Title: IT Operations Engineer (SRE)
Job Type: Contract
Location: Hybrid – Daytona Beach, Florida OR Plano, TX
Job SummaryThe ideal candidate has experience leading root cause analysis in an enterprise environment, with knowledge of the various aspects of IT systems, to include networking, infrastructure (on-prem, hybrid, cloud), endpoints, data, and modern workplace platforms. The ideal candidate has also managed endpoints on an enterprise-level, including policy management, patching, vulnerability management, observability, and their respective strategies. The ideal candidate is knowledgeable of and has employed Site Reliability Engineering best practices, identified areas for automation, and has a continuous improvement mindset.
Qualifications
- Bachelor's degree in computer science, Engineering, or a related field (or equivalent experience).
- 3+ years in a Site Reliability Engineering, Systems Engineering, or similar role.
- Strong experience with cloud platforms such as Azure, AWS or GCP (Azure preferred).
- Proficient in at least one scripting or programming language, such as Python, Go, Bash, or PowerShell.
- Proficient in Power Automate and PowerApps.
- Experience with infrastructure as code tools such as Terraform or Ansible.
- Strong understanding of Linux systems, networking, and performance tuning.
- Experience with monitoring and observability tools such as Azure Monitor, Zabbix, Grafana, Datadog, Dynatrace, LogicMonitor, ControlUp, etc.
- Preferred:
- Familiarity with ITIL/ITSM processes and incident/change management systems.
- Background in security best practices such as least privilege access, secure configurations, and patching.
- Experience supporting large-scale or distributed systems in production.
- Knowledge of FinOps or cost optimization in cloud environments.
- Hands-on experience with containerization and orchestration tools such as Docker or Kubernetes.
- Systems administration experience, to include applying best practices, optimization, and vendor management.
Description and Responsibilities
- Ensure reliability and uptime of production systems through monitoring, incident response, and capacity planning.
- Develop and maintain automated solutions for configuration, deployment, monitoring, and alerting/self-healing.
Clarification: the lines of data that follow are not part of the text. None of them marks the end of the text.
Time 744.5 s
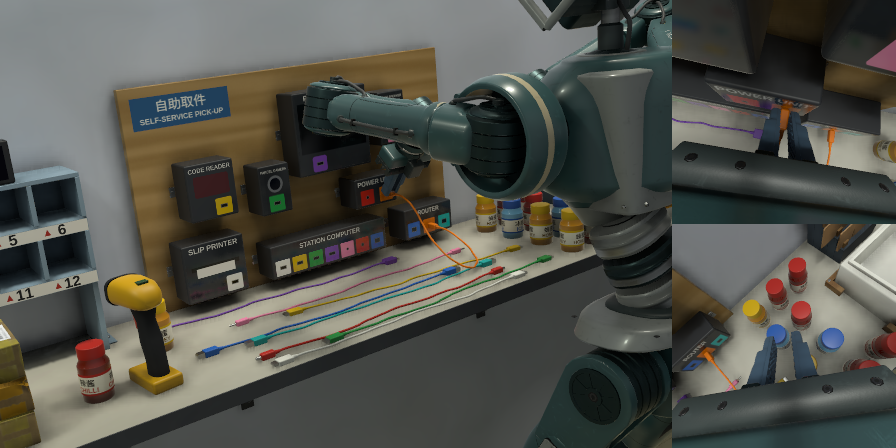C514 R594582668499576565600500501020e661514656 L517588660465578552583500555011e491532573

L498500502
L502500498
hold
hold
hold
- Work with application and infrastructure teams to design resilient and scalable systems.
- Participate in on-call rotations, responding to incidents, and performing root cause analysis.
- Define and track SLIs, SLOs, and SLAs, using data to drive operational decisions.
- Continuously improve system performance, cost efficiency, and observability.
- Collaborate with developers to integrate reliability and security best practices into the software development lifecycle.
- Document processes, runbooks, and architectural decisions.
Eligibility: All applications current authorized to live and work in the United States on a Permanent basis are welcome to apply. Must be currently residing in the US. Sponsorship is not available for this position.
Wright Technical Services and our client are Equal Opportunity Employers. We celebrate diversity and are committed to creating an inclusive environment for all employees. All qualified applicants will receive consideration for employment without regard to race, color, religion, sex, sexual orientation, gender identity, national origin, disability, or veteran status.